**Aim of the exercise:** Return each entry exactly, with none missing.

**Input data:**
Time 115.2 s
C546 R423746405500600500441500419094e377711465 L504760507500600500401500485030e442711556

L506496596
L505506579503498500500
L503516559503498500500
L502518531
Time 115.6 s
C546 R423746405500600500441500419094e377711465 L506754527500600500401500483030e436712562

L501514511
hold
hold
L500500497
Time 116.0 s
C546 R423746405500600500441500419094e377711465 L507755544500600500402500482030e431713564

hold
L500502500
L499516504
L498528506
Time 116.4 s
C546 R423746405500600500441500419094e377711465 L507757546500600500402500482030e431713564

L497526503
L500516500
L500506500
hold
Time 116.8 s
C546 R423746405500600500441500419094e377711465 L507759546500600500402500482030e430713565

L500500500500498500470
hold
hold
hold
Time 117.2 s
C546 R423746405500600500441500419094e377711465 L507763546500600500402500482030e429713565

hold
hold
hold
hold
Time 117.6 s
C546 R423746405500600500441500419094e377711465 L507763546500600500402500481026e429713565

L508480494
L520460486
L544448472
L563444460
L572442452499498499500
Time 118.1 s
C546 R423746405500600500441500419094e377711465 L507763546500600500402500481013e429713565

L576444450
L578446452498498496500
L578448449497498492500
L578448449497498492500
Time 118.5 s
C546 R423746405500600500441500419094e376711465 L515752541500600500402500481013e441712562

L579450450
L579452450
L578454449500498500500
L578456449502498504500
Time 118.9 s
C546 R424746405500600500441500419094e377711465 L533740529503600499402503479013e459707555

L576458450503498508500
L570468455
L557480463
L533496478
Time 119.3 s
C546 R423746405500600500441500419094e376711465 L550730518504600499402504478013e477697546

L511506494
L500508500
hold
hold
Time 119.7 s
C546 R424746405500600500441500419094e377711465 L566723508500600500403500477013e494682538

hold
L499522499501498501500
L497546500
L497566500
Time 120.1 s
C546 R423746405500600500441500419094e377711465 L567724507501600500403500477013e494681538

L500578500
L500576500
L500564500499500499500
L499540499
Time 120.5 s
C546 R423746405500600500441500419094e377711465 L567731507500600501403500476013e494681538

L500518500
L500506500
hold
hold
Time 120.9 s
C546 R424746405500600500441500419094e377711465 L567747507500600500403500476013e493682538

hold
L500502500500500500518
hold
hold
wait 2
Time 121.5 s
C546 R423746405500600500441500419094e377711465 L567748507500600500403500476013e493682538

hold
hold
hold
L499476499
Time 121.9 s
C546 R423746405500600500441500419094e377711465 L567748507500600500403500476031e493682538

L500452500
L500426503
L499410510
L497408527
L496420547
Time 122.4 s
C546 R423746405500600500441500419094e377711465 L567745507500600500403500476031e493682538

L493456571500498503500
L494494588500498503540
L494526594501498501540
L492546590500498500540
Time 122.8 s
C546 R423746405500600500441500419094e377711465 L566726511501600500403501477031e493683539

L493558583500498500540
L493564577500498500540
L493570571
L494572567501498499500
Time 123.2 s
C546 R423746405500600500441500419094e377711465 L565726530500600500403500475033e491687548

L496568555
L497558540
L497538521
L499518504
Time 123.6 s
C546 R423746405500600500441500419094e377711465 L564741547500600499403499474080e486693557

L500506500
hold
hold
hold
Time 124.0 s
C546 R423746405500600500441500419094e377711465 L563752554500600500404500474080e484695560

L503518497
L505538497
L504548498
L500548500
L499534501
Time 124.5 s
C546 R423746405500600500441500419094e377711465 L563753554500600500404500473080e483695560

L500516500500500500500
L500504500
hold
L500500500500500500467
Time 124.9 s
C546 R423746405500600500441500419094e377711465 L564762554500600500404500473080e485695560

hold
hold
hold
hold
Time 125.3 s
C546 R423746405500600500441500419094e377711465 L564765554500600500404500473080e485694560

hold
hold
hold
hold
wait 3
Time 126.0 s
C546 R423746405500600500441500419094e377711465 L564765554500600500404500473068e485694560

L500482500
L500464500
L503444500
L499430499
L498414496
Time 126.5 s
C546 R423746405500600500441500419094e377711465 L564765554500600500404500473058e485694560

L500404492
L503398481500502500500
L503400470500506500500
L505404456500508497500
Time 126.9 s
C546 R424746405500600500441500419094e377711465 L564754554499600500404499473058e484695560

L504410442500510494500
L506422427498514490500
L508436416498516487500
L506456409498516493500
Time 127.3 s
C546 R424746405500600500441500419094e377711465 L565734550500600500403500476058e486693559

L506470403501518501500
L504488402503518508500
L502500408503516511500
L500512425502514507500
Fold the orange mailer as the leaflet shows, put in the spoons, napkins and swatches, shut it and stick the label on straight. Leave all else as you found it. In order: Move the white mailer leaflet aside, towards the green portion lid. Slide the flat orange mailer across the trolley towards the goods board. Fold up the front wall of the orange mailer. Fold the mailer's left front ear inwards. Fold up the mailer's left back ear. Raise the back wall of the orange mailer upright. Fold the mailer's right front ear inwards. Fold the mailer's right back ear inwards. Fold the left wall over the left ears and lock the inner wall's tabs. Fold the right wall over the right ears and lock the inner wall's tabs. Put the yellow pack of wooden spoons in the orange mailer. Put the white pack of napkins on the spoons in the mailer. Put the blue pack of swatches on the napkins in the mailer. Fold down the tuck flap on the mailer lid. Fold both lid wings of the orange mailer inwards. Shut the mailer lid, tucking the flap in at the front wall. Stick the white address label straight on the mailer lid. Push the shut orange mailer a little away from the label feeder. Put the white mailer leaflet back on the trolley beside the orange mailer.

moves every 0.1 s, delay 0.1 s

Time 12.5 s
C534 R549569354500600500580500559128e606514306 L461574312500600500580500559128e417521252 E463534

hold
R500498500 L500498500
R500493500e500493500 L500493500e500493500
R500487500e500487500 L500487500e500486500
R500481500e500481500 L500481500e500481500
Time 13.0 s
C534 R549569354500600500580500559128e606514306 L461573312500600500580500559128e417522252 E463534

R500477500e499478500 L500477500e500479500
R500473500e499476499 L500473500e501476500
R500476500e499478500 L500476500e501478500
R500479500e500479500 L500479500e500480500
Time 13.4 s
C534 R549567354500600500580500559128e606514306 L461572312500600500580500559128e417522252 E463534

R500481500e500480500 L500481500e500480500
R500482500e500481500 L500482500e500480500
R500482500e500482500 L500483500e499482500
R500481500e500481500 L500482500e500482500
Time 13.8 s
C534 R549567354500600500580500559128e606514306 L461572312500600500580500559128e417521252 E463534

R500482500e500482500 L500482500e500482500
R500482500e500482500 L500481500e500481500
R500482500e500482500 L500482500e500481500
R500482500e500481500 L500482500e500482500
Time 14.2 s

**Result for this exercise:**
Time 115.2 s
C546 R423746405500600500441500419094e377711465 L504760507500600500401500485030e442711556

L506496596
L505506579503498500500
L503516559503498500500
L502518531
Time 115.6 s
C546 R423746405500600500441500419094e377711465 L506754527500600500401500483030e436712562

L501514511
hold
hold
L500500497
Time 116.0 s
C546 R423746405500600500441500419094e377711465 L507755544500600500402500482030e431713564

hold
L500502500
L499516504
L498528506
Time 116.4 s
C546 R423746405500600500441500419094e377711465 L507757546500600500402500482030e431713564

L497526503
L500516500
L500506500
hold
Time 116.8 s
C546 R423746405500600500441500419094e377711465 L507759546500600500402500482030e430713565

L500500500500498500470
hold
hold
hold
Time 117.2 s
C546 R423746405500600500441500419094e377711465 L507763546500600500402500482030e429713565

hold
hold
hold
hold
Time 117.6 s
C546 R423746405500600500441500419094e377711465 L507763546500600500402500481026e429713565

L508480494
L520460486
L544448472
L563444460
L572442452499498499500
Time 118.1 s
C546 R423746405500600500441500419094e377711465 L507763546500600500402500481013e429713565

L576444450
L578446452498498496500
L578448449497498492500
L578448449497498492500
Time 118.5 s
C546 R423746405500600500441500419094e376711465 L515752541500600500402500481013e441712562

L579450450
L579452450
L578454449500498500500
L578456449502498504500
Time 118.9 s
C546 R424746405500600500441500419094e377711465 L533740529503600499402503479013e459707555

L576458450503498508500
L570468455
L557480463
L533496478
Time 119.3 s
C546 R423746405500600500441500419094e376711465 L550730518504600499402504478013e477697546

L511506494
L500508500
hold
hold
Time 119.7 s
C546 R424746405500600500441500419094e377711465 L566723508500600500403500477013e494682538

hold
L499522499501498501500
L497546500
L497566500
Time 120.1 s
C546 R423746405500600500441500419094e377711465 L567724507501600500403500477013e494681538

L500578500
L500576500
L500564500499500499500
L499540499
Time 120.5 s
C546 R423746405500600500441500419094e377711465 L567731507500600501403500476013e494681538

L500518500
L500506500
hold
hold
Time 120.9 s
C546 R424746405500600500441500419094e377711465 L567747507500600500403500476013e493682538

hold
L500502500500500500518
hold
hold
wait 2
Time 121.5 s
C546 R423746405500600500441500419094e377711465 L567748507500600500403500476013e493682538

hold
hold
hold
L499476499
Time 121.9 s
C546 R423746405500600500441500419094e377711465 L567748507500600500403500476031e493682538

L500452500
L500426503
L499410510
L497408527
L496420547
Time 122.4 s
C546 R423746405500600500441500419094e377711465 L567745507500600500403500476031e493682538

L493456571500498503500
L494494588500498503540
L494526594501498501540
L492546590500498500540
Time 122.8 s
C546 R423746405500600500441500419094e377711465 L566726511501600500403501477031e493683539

L493558583500498500540
L493564577500498500540
L493570571
L494572567501498499500
Time 123.2 s
C546 R423746405500600500441500419094e377711465 L565726530500600500403500475033e491687548

L496568555
L497558540
L497538521
L499518504
Time 123.6 s
C546 R423746405500600500441500419094e377711465 L564741547500600499403499474080e486693557

L500506500
hold
hold
hold
Time 124.0 s
C546 R423746405500600500441500419094e377711465 L563752554500600500404500474080e484695560

L503518497
L505538497
L504548498
L500548500
L499534501
Time 124.5 s
C546 R423746405500600500441500419094e377711465 L563753554500600500404500473080e483695560

L500516500500500500500
L500504500
hold
L500500500500500500467
Time 124.9 s
C546 R423746405500600500441500419094e377711465 L564762554500600500404500473080e485695560

hold
hold
hold
hold
Time 125.3 s
C546 R423746405500600500441500419094e377711465 L564765554500600500404500473080e485694560

hold
hold
hold
hold
wait 3
Time 126.0 s
C546 R423746405500600500441500419094e377711465 L564765554500600500404500473068e485694560

L500482500
L500464500
L503444500
L499430499
L498414496
Time 126.5 s
C546 R423746405500600500441500419094e377711465 L564765554500600500404500473058e485694560

L500404492
L503398481500502500500
L503400470500506500500
L505404456500508497500
Time 126.9 s
C546 R424746405500600500441500419094e377711465 L564754554499600500404499473058e484695560

L504410442500510494500
L506422427498514490500
L508436416498516487500
L506456409498516493500
Time 127.3 s
C546 R424746405500600500441500419094e377711465 L565734550500600500403500476058e486693559

L506470403501518501500
L504488402503518508500
L502500408503516511500
L500512425502514507500
Fold the orange mailer as the leaflet shows, put in the spoons, napkins and swatches, shut it and stick the label on straight. Leave all else as you found it. In order: Move the white mailer leaflet aside, towards the green portion lid. Slide the flat orange mailer across the trolley towards the goods board. Fold up the front wall of the orange mailer. Fold the mailer's left front ear inwards. Fold up the mailer's left back ear. Raise the back wall of the orange mailer upright. Fold the mailer's right front ear inwards. Fold the mailer's right back ear inwards. Fold the left wall over the left ears and lock the inner wall's tabs. Fold the right wall over the right ears and lock the inner wall's tabs. Put the yellow pack of wooden spoons in the orange mailer. Put the white pack of napkins on the spoons in the mailer. Put the blue pack of swatches on the napkins in the mailer. Fold down the tuck flap on the mailer lid. Fold both lid wings of the orange mailer inwards. Shut the mailer lid, tucking the flap in at the front wall. Stick the white address label straight on the mailer lid. Push the shut orange mailer a little away from the label feeder. Put the white mailer leaflet back on the trolley beside the orange mailer.

moves every 0.1 s, delay 0.1 s

Time 12.5 s
C534 R549569354500600500580500559128e606514306 L461574312500600500580500559128e417521252 E463534

hold
R500498500 L500498500
R500493500e500493500 L500493500e500493500
R500487500e500487500 L500487500e500486500
R500481500e500481500 L500481500e500481500
Time 13.0 s
C534 R549569354500600500580500559128e606514306 L461573312500600500580500559128e417522252 E463534

R500477500e499478500 L500477500e500479500
R500473500e499476499 L500473500e501476500
R500476500e499478500 L500476500e501478500
R500479500e500479500 L500479500e500480500
Time 13.4 s
C534 R549567354500600500580500559128e606514306 L461572312500600500580500559128e417522252 E463534

R500481500e500480500 L500481500e500480500
R500482500e500481500 L500482500e500480500
R500482500e500482500 L500483500e499482500
R500481500e500481500 L500482500e500482500
Time 13.8 s
C534 R549567354500600500580500559128e606514306 L461572312500600500580500559128e417521252 E463534

R500482500e500482500 L500482500e500482500
R500482500e500482500 L500481500e500481500
R500482500e500482500 L500482500e500481500
R500482500e500481500 L500482500e500482500
Time 14.2 s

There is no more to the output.